大学院であまり役に立ちそうもない勉強をしたり、陶芸、歌舞伎・能、カメラ、ときどき八ヶ岳で畑仕事、60代最後半です。

「(身寄りがない人でも)どこかで、だれかと、つながっている(右京)」(ドラマ「相棒」)

2010-03-04 02:31:37 | 独りごと
<「右京、風邪をひく」>
今日の「相棒」は「右京、風邪をひく」という題名だったが、題名とドラマの中身はどのように繋がるのであろうか。あまり関係なさそうにも見えるが、ドラマの最後に右京の相棒神戸尊がクシャミをして、右京から風邪をうつされたと言ったときに、風邪を(周りの人から)うつされないようにすることも「自己責任ですよと」という、いつもの右京節がでた。

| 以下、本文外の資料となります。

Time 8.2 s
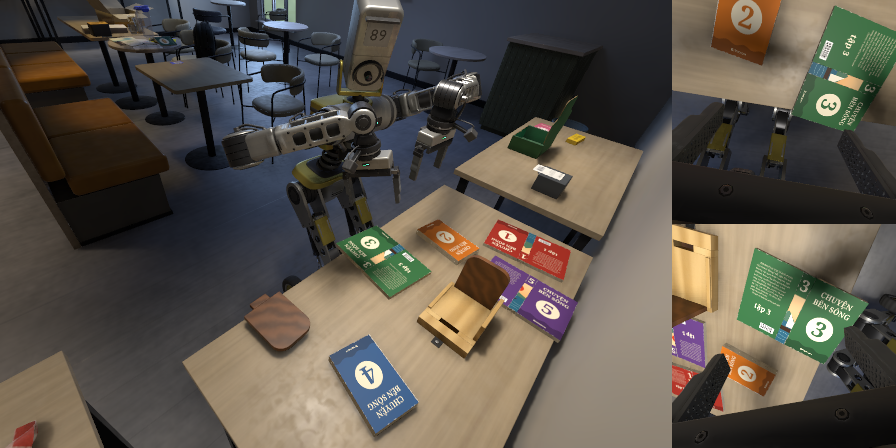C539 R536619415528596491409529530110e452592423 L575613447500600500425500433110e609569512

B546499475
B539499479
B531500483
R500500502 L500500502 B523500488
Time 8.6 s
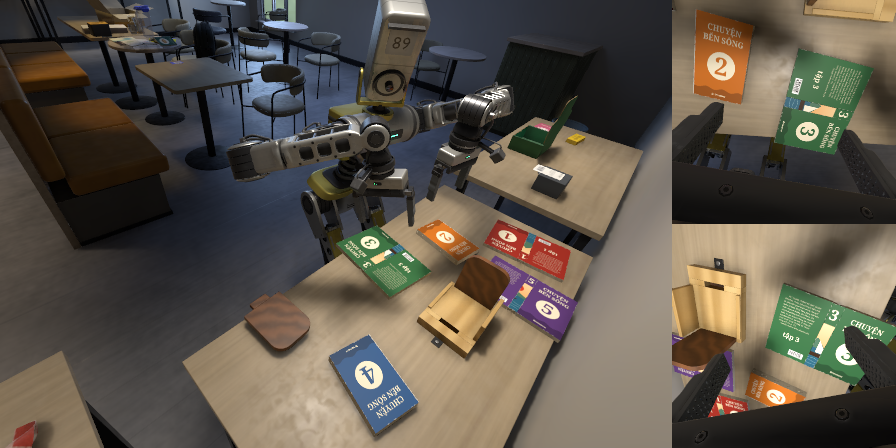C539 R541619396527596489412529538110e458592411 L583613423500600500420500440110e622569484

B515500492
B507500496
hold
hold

「自己責任」、これは今日のドラマの注目すべき言葉の一つである。

<面白いドラマの展開・・・フィルムの逆戻し>
次に、今日のドラマは、フィルムを逆戻りさせる手法で、二つの全く別々のストーリーが実は最後に一つの線につながっていく、という展開で、久しぶりに新鮮な演出で面白かった。

伊丹刑事たちが犯人を簡単に逮捕したとき伊丹刑事が右京たちに向かって、(事件を解決するのは右京の得意とする推理力ではなく)、俺たちの刑事としての「足」と犯人を見抜く「目の力」と「ガッツだ」だという意味のことを得意気に言ったが、右京たちは平然として、「今回の犯人逮捕には「縁」というものもあるのではないでしょうか」と言う。ここから急にフィルムが逆戻りして、ドラマは伊丹たちの犯人逮捕の1日前、3日前の右京たちの別の捜査、「大事なネックレスが盗まれた」という捜査依頼に対する活動へと展開して行く。

全然別の事件のように見える、右京と神戸尊たちの捜査の糸が、いつしか伊丹たちの捜査の糸と結びついて犯人たちへと近づいて行くのだが、その糸の流れを知らない伊丹たちが、犯人をいとも簡単に逮捕したかのように錯覚する。そして「あなた方(特命係)が出しゃばらなければ、こんなにすんなりと事件を解決できるんですよ」と胸を張って、最初の啖呵になる、という筋書きである。その裏で展開される真の筋書きは、逆戻りのフィルムを見て行くことによって、伊丹たちよりも視聴者であるわれわれの方が早く分かることになる。

それから、右京の「風邪」と、ネックレスを盗まれたという家の女の子が「ぜんそく」でベッドに寝ているということもドラマの真相への伏線となっている。大した意味もなく「右京、風邪をひく」というタイトルになっているわけではないのである。

<ささやかな、老人と女の子のつながり>
この女の子が、庭にいる右京のところへ出てきて高価なネックレスがなくなる(親は知らない)真相を話そうとする姿を柵の外から見た両親が、「風邪」をひくから家の中に入るようにと声をかけたこととも繋がっている。また「ぜんそく」のためにあまり外へ出られず、2階の部屋の窓越しから外を眺める女の子のために、柵越しに軍手で人形劇のようなことをして喜ばせていた老人との心温まる「つながり」が明らかになって行く。

<(身寄りのない人でも)「どこかで、誰かと、つながっている」>
この(身寄りのない)老人と友達の少ない女の子のささやかだが、貴重な「ふれあい」は、(身寄りのない人でも)実は「どこかで、誰かと、つながっている」のだ、という右京の台詞が、今の世相のテーマとして重く響いた。しかも、この老人がネックレスを盗んだ犯人であるかのようなドラマの展開をしておきながら、最後の謎解きで、この女の子が母の大事なネックレスを、自分を楽しませてくれたお礼にこの老人に差し上げた、ということで、この女の子にとってこの老人との「ささやかなつながり」がいかに大事なものであるかということを言っているのである。このドラマの筋立て、演出は秀逸である。